Abstract
We have operated on nine patients with a prepontine epidermoid extending to the bilateral
cistern or the unilateral middle fossa using the anterior transpetrosal approach since
1986. The preoperative symptoms were unilateral trigeminal neuralgia, hearing disturbance,
gait disturbance, double vision, facial hypesthesia, hemifacial spasm, and dysphagia.

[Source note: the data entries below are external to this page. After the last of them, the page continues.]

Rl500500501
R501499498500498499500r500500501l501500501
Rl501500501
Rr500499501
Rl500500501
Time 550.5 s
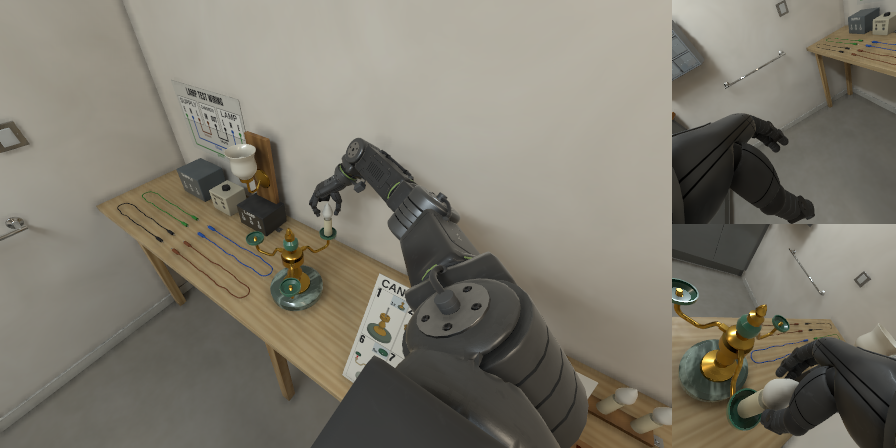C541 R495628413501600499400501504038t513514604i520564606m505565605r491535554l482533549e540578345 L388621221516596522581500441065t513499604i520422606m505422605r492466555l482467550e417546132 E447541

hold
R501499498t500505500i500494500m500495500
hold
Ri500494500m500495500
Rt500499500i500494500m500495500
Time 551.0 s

The most common neurological sign was unilateral trigeminal nerve disturbance. In
two patients with useful hearing preoperatively lost, the labyrinth and mastoid air
cells as well as the petrous apex were resected to extend the surgical field. Tumors
were totally removed, except for capsules that were tightly adhered to the brain stem,
cranial nerve, and vessels. The trigeminal neuralgia, hemifacial spasm, and dysphagia
disappeared, but double vision improved only one out of three cases, and facial hypesthesia
was unchanged in all cases. There were no postoperative deaths. New abducens palsy
appeared in four cases and cerebrospinal fluid (CSF) leakage appeared in three cases
postoperatively, but later these symptoms disappeared. In one case, postoperative
chemical meningitis developed, and a ventricular shunt was required later to treat
hydrocephalus. Postoperative follow-up, an average of 5,7 years, did not show any
increases in any of the tumors. Based on our experience, we conclude that the anterior
transpetrosal approach is more useful than the retromastoid suboccipital approach
to resect the epidermoid located mainly in the prepontine cistern.